Let’s imagine for a moment that Costco had agreed to lower wages in the face of this pressure. In the first few quarters I’m guessing that Costco would have increased its profitability. But what if its employees cared less about the company and its stores? What if the employees no longer had long tenure and got to know, greet and help customers? Customers might find stores that were less clean and orderly and cashiers that were less efficient and more prone to mistakes. I’m guessing customers would shop less and Costco’s “scores” would go down as would their profitability. Those same investors pressuring them to reduce pay would then say they should raise prices on their famously inexpensive hot dogs and other hot food items to increase their profitability. Costco would firmly be planted in a downward spiral.

Now, I’d imagine that afterwards investors would push for replacement of leadership, a new CEO might come in and say they need to refocus on the customer experience and put in a CX management program featuring NPS or some other metric. After all, we know that these scores are correlated with business success, right?

Perhaps some of you will disagree, but this seems like a very plausible series of events. Hopefully, the story points out a few things.
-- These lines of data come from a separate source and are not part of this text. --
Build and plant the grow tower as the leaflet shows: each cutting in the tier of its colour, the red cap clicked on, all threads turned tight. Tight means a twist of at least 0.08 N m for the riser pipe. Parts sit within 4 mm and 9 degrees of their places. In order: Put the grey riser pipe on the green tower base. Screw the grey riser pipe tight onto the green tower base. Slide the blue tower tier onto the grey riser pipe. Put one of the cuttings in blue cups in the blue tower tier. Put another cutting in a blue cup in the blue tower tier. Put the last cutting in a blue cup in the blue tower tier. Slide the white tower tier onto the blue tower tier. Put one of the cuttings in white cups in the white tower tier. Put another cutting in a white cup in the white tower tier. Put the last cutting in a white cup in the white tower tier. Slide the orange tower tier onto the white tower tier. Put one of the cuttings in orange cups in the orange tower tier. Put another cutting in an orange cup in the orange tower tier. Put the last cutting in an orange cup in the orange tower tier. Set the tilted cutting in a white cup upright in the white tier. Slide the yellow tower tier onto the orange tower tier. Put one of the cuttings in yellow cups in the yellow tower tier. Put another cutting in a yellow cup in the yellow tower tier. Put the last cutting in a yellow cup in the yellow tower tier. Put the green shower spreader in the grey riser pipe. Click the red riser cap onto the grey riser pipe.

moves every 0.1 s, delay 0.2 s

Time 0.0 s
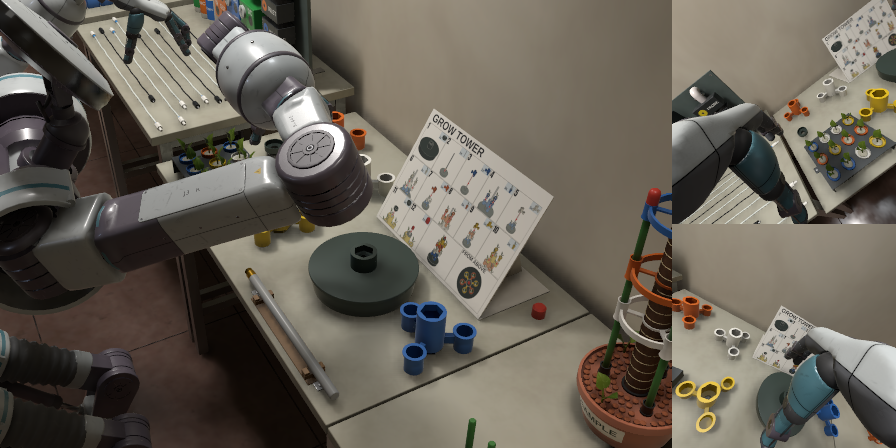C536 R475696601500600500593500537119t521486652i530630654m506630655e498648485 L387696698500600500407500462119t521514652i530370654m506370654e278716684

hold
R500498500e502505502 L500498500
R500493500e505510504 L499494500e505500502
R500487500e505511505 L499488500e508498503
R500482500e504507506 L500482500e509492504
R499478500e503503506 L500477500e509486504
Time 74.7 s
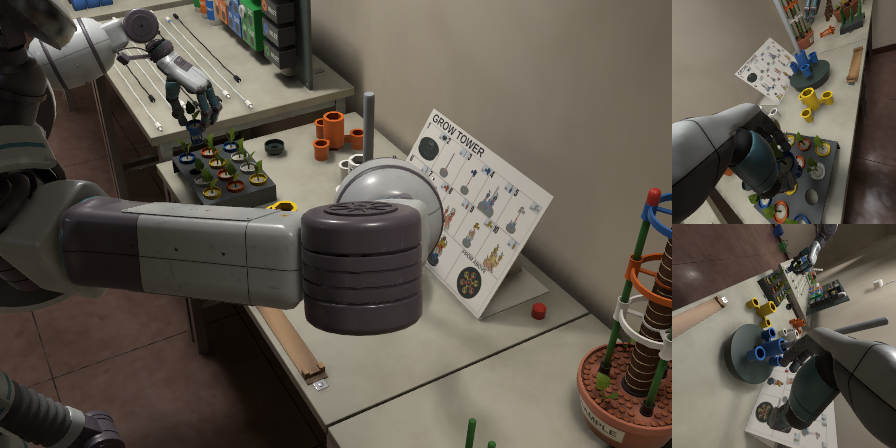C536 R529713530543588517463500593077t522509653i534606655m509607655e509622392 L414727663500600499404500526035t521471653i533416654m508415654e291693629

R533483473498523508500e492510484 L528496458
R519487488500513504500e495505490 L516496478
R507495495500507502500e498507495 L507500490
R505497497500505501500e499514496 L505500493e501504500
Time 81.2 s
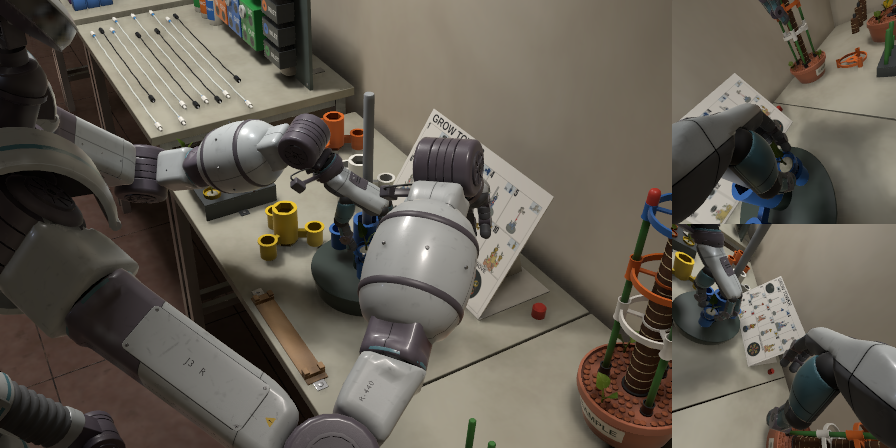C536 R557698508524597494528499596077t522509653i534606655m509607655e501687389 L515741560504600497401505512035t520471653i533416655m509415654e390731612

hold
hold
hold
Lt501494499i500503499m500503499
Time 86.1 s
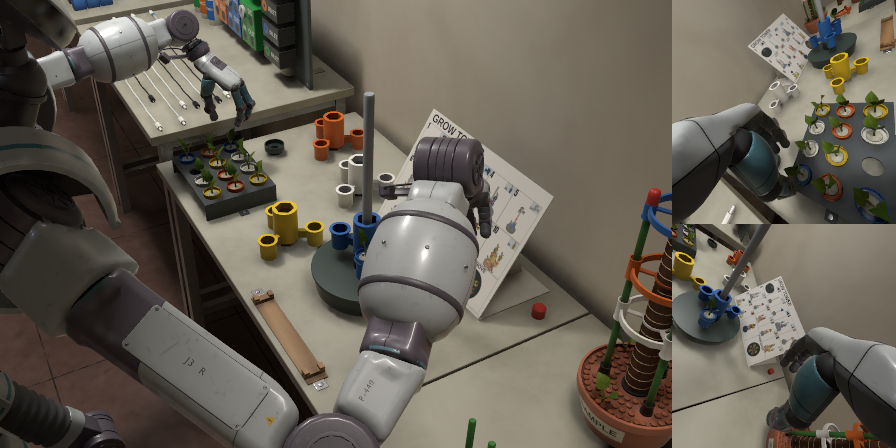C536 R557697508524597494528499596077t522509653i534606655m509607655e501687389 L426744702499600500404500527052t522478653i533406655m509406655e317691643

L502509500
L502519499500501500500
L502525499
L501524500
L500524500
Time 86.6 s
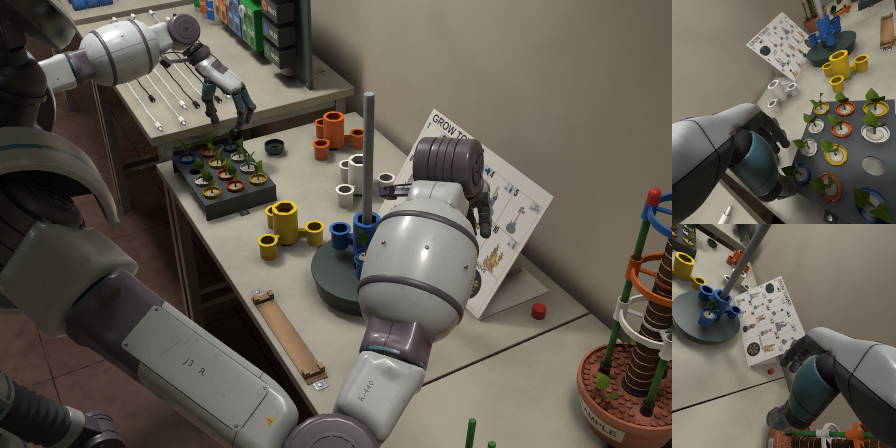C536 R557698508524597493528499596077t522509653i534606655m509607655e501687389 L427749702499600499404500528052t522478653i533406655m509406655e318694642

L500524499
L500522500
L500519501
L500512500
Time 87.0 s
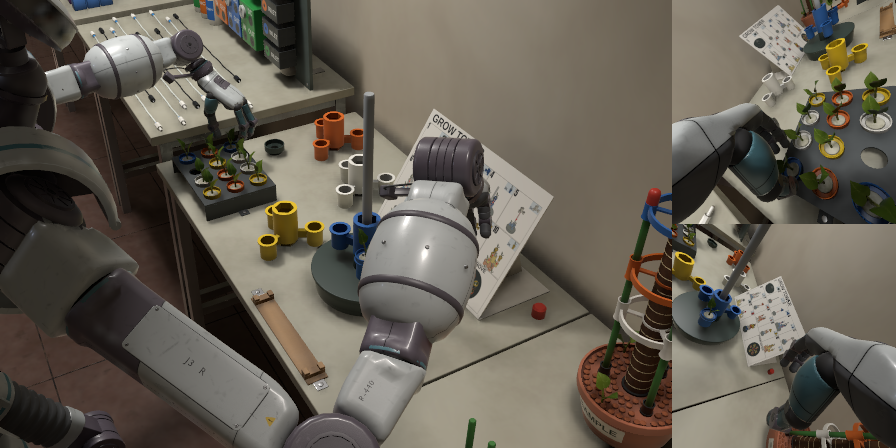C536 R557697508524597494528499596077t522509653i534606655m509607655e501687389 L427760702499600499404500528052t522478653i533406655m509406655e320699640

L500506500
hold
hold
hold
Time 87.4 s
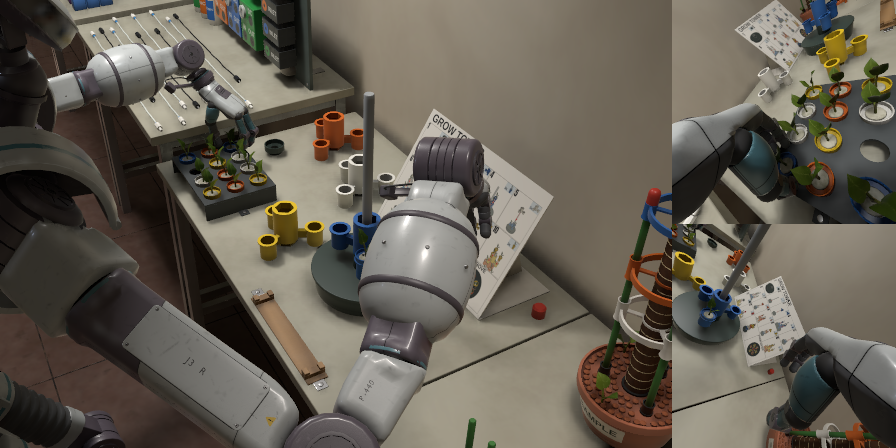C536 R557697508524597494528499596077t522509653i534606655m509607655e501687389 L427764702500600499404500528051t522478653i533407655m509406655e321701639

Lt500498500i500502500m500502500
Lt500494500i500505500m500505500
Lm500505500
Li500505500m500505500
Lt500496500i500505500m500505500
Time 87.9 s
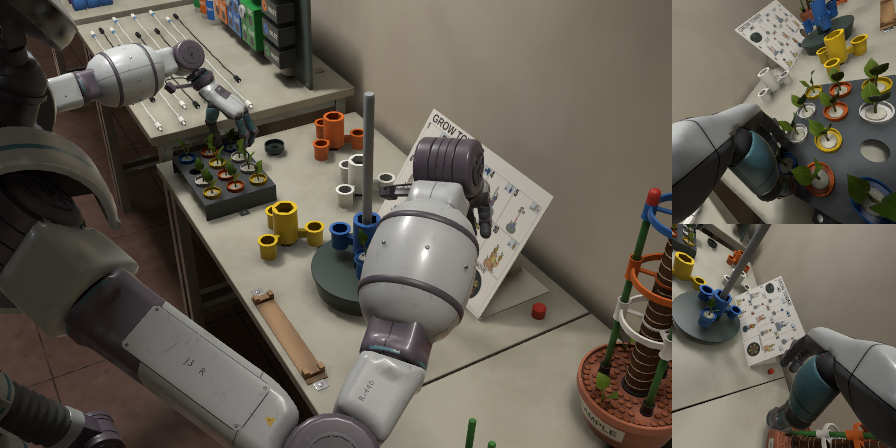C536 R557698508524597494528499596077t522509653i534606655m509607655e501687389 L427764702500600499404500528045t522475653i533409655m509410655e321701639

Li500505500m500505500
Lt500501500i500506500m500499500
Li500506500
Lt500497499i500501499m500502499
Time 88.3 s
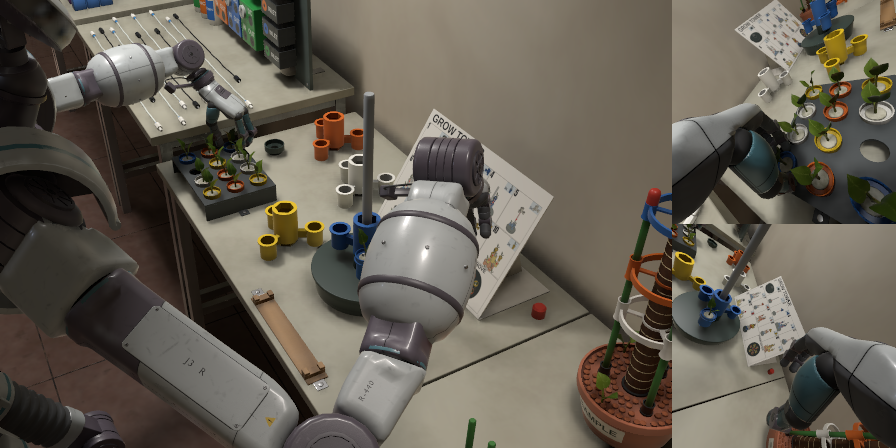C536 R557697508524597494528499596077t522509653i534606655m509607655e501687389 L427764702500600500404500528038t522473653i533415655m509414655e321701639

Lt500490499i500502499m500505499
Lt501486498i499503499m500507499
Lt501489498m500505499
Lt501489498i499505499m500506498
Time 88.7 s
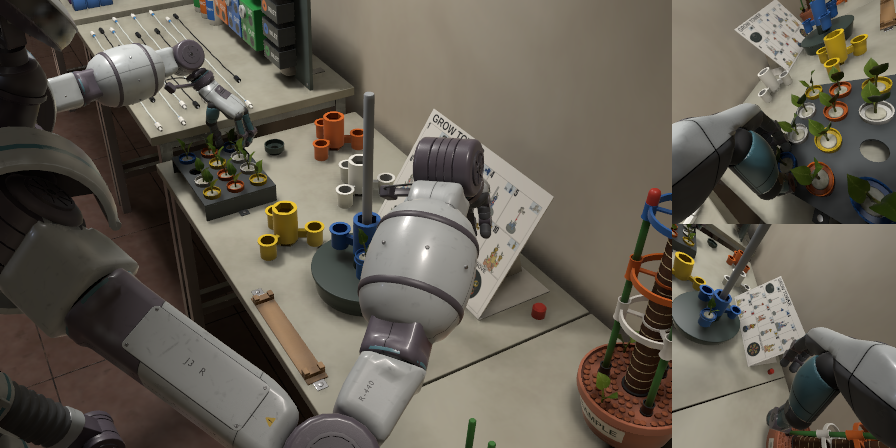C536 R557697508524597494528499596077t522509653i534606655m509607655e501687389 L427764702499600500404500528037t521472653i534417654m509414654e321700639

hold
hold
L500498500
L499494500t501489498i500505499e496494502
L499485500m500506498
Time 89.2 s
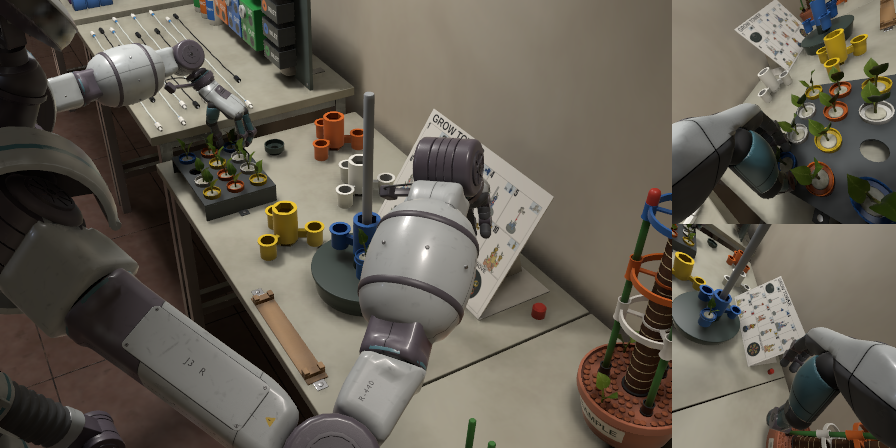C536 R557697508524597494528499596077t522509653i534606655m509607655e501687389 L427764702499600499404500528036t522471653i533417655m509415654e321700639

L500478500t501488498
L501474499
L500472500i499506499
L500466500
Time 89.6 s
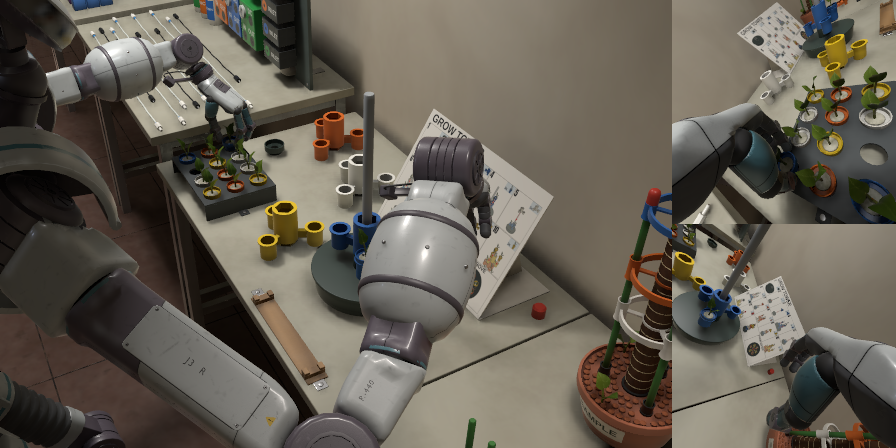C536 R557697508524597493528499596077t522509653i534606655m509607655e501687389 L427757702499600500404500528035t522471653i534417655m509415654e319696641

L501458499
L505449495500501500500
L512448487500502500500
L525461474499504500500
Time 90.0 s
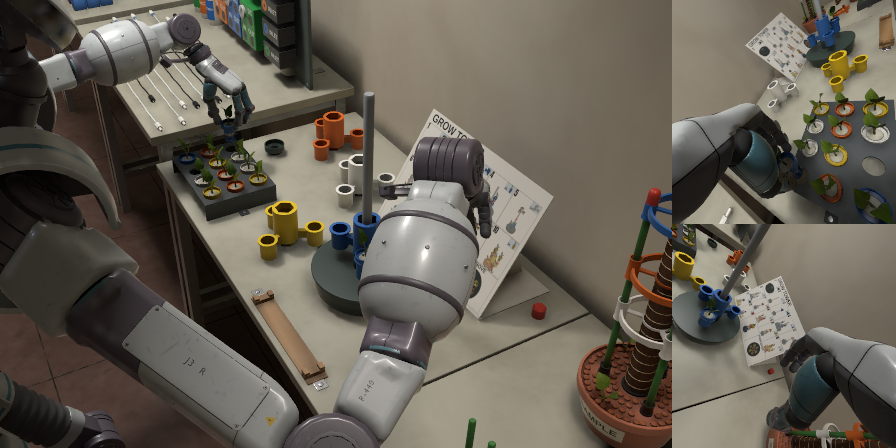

Most outside company owners (institutional investors, PE firms, VCs and others) are either too short term focused and/or just don’t get it when it comes to customer experience. At a time when most CEOs of major corporations feel that customer experience is one of the key strategies and differentiators for their business, I am left wondering if their bosses (investors and boards) agree with them. Perhaps the even bigger question is whether they (including the CEOs) know what it takes to succeed at fundamentally changing and improving the customer experience.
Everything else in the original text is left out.